ゆく川の流れは
目的地へ来る途中に見た川へ向かう。
彼はついてこなかった。
川岸に立つと水が轟々と流れる様子になんとなく心が落ち着いた。
彼に愛を告げれば、彼は愛の価値を学んでくれると思っていた。
だがそれは間違いだったようだ。
“愛している”という言葉は彼の心を溶かすどころか、さらに頑なにさせてしまった。
永遠は笑みを浮かべた。それがクリスチャンがよく浮かべる表情とそっくりなことを永遠は知らない。
もとはといえば私がいけなかったのかもしれない。

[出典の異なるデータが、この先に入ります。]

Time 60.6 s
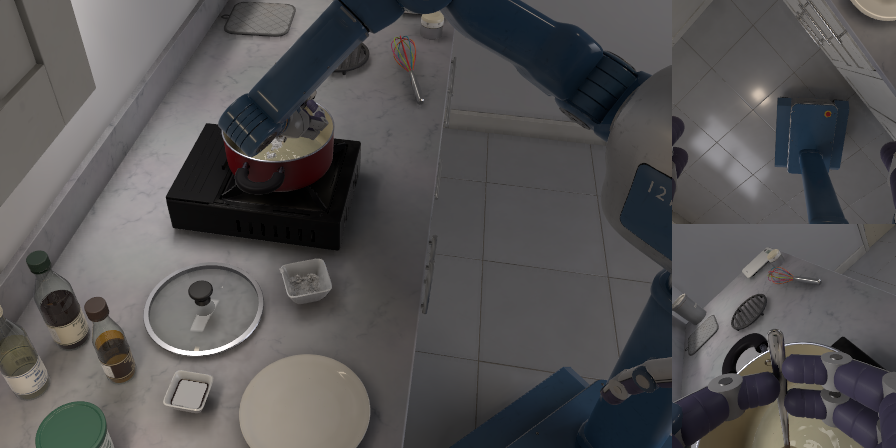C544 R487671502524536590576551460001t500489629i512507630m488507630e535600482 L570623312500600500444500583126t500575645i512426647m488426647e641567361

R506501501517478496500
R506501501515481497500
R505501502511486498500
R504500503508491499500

多くを望みすぎたから。
彼とは三ヶ月限りの契約だったのに永遠を望んでしまった。
人恋しくて一緒にいてほしかっただけなのに彼の心を望んでしまった。
もう彼を困らせるのはやめにしよう。
川べりにしゃがみこみカップに水を汲んだ。そっとブリスから貰った花を生ける。
ブリスはこの花を摘むのにどれほど苦労したことだろう?
彼の服が汚れていたのも頷ける。ピクニックの道すがら、花と名のつくものは一本たりとも目に付かなかったのだから。
カップの水に波紋が広がった。
あぁ、私は愚かだ…。
熱い雫が次から次へと転がり落ちる。
だめだ、止められない。
カップをわきに置き、手で顔を覆う。
こんな顔では二人の元に戻れない。だけど遅くなれば心配して探しに来てしまうだろう。
心を落ち着けようと、立ち上がり深呼吸を繰り返す。
それでも心が頭を裏切り嗚咽が漏れた。
そんな時、小さく震える背中に何かがぶつかって永遠はバランスを崩した。